Scroll Top

How To Ingest Both Real-Time And Batch Data Into An AWS Timestream Using Lambda And Execute A Query From Pycharm

Feature Image 2

I had a chance to work with this NoSQL timeseries database. So, I thought of sharing a simple framework. Use Lambda to ingest data from S3 into an AWS TimeStream, then remotely run queries from your local Pycharm.

Architecture Diagram:

What’s happening on the architecture diagram:

This is the more elaborated version of how to ingest both real-time and batch data concurrently using a single Lambda.

Let’s first examine the tech stack, which consist of:

  • AWS S3
  • AWS Lambda
  • AWS CloudWatch
  • AWS TimeStream
  • Pycharm

We will now unload the source CSV data into the S3 Raw Source bucket. That will trigger the splitting lambda. In the Lambda Console, we can set the trigger to a specific S3 bucket using EventBridge.

Purpose of Splitter Lambda:

Assume that when it comes to batch data, the file size can vary from MB to GB. The Lambda’s total memory is 10240 MB, and during the transformation and ingestion, it can only safely process files up to 200 MB in size. As a result, this lambda will break large files into chunks of processable files based on the user-provided size.

For instance, the lambda specifies a size limit of 200 MB. If the file size surpasses this limit, the file chunks it and loads it into the S3 Structured Source. If not, it loads the original file into the S3 Structured Source Bucket, using date partitioning to create folders.

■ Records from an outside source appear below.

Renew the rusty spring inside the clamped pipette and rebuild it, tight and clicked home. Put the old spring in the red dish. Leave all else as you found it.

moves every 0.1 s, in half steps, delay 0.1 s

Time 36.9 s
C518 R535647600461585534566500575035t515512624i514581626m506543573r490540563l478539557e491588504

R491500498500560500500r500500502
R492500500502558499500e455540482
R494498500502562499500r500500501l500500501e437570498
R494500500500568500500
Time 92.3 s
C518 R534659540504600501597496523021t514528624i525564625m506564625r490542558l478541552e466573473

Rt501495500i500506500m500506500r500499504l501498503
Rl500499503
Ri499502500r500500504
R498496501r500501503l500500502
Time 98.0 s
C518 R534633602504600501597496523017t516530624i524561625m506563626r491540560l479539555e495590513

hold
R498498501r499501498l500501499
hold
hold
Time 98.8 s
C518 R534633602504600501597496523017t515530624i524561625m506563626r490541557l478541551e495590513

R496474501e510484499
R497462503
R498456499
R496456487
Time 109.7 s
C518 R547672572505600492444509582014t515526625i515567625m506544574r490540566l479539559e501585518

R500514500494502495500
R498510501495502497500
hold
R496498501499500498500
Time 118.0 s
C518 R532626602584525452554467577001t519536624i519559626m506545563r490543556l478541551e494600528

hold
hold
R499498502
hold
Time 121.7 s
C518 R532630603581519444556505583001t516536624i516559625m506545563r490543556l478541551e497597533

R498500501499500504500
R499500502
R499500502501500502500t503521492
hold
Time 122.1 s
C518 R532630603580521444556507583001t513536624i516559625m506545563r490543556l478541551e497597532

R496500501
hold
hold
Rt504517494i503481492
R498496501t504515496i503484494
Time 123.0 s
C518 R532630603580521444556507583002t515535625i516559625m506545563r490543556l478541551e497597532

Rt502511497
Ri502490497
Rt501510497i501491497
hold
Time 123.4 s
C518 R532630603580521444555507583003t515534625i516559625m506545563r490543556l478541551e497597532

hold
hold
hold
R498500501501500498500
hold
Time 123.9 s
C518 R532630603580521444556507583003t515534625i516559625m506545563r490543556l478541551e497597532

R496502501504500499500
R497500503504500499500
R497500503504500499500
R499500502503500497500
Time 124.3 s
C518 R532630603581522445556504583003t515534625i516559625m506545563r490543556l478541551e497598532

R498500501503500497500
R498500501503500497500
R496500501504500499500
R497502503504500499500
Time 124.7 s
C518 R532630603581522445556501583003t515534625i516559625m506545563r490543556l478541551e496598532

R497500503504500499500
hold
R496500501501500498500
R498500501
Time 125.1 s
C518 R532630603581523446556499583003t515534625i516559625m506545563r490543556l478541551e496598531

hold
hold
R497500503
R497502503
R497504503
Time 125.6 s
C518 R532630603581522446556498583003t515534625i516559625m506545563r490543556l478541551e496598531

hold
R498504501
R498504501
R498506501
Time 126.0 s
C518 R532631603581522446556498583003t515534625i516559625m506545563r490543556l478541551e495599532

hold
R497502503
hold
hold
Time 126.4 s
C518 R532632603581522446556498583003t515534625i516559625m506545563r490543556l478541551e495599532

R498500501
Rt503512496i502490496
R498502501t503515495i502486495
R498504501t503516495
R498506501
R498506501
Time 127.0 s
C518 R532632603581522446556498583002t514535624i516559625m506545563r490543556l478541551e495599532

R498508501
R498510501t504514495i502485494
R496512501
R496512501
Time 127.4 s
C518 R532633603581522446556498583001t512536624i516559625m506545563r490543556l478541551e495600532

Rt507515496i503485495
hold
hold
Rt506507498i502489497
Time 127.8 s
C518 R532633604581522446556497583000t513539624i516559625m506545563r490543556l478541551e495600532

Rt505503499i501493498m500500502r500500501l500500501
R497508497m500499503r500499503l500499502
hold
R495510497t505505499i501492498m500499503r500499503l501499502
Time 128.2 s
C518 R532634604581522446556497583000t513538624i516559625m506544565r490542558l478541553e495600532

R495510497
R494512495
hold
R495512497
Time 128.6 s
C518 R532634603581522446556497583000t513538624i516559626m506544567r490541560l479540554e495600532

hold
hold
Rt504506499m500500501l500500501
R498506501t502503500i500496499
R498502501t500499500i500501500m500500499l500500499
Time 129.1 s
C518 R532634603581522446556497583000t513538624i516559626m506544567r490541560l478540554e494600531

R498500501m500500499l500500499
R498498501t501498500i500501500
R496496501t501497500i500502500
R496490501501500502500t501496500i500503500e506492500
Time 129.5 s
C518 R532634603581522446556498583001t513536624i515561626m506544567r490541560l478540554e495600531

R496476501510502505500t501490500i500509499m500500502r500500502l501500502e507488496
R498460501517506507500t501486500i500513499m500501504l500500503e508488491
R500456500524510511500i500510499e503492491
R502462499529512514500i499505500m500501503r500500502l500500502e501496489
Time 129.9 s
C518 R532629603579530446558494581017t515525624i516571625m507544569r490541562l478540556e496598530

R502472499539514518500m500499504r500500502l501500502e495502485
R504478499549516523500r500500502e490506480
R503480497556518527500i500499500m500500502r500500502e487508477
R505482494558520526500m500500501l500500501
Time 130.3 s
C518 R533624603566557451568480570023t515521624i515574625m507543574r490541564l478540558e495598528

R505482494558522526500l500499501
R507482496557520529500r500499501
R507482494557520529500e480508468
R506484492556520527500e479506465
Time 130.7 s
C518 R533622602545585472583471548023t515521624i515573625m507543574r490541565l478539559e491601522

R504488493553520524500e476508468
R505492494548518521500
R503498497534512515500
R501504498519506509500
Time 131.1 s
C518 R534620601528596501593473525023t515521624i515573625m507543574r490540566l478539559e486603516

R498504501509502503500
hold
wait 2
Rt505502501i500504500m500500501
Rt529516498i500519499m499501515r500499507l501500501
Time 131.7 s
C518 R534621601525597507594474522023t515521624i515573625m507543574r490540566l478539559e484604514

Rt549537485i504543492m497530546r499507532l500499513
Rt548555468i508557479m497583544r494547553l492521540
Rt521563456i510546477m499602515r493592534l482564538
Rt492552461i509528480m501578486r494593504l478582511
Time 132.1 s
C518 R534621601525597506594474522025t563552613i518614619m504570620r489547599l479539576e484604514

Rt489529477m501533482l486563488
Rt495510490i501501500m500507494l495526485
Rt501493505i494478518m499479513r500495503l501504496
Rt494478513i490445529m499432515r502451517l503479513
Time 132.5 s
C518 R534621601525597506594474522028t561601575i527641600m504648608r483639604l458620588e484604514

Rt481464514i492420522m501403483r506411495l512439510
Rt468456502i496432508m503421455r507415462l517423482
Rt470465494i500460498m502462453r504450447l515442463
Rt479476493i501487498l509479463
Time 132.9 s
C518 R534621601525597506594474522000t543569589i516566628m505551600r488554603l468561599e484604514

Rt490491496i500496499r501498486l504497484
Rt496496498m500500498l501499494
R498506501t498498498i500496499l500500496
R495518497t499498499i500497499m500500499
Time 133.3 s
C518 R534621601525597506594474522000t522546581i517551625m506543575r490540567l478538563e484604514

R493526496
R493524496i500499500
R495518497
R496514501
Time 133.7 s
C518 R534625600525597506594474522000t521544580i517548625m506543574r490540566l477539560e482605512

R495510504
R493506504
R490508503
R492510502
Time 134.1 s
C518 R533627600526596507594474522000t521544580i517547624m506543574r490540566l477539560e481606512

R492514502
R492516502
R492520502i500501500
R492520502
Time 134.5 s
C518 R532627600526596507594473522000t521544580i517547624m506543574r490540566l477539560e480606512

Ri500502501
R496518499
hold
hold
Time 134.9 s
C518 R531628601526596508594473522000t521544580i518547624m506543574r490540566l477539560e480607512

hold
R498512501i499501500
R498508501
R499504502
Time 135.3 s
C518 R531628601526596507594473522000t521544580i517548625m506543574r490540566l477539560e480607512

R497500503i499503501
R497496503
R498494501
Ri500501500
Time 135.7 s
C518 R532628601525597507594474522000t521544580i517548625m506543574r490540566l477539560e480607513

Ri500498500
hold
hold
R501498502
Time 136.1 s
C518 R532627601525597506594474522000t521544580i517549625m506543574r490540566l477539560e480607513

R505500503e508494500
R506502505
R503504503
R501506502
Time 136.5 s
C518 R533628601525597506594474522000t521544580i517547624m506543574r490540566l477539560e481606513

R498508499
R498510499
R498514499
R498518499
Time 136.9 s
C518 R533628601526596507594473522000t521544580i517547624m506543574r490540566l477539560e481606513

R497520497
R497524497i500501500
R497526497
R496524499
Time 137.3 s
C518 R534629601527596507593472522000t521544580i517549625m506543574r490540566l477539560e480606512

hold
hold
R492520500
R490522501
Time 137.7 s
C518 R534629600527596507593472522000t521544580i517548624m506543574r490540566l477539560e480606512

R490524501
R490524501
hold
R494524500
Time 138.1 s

Below is the Python script that splits large files into chunks based on the provided size.

import boto3
import json
import os
import csv
import io
import datetime
import re
import awswrangler as wr
import numpy as np

s3 = boto3.client('s3')

def lambda_handler(event, context):

    ## Attributes extraction from parameters
    # Destination Bucket name
    dest_bucket = os.environ['bucket_name']
    
    ## Extraction of Source Path
    event_result = event['Records']
    bucket_name = ''.join([sub['s3']['bucket']['name'] for sub in event_result])
    object_name = ''.join([sub['s3']['object']['key'] for sub in event_result])
    path = "s3://" + bucket_name + "/" + object_name
    
    ## Gets the required file
    size_reader = s3.get_object(Bucket=bucket_name, Key=object_name)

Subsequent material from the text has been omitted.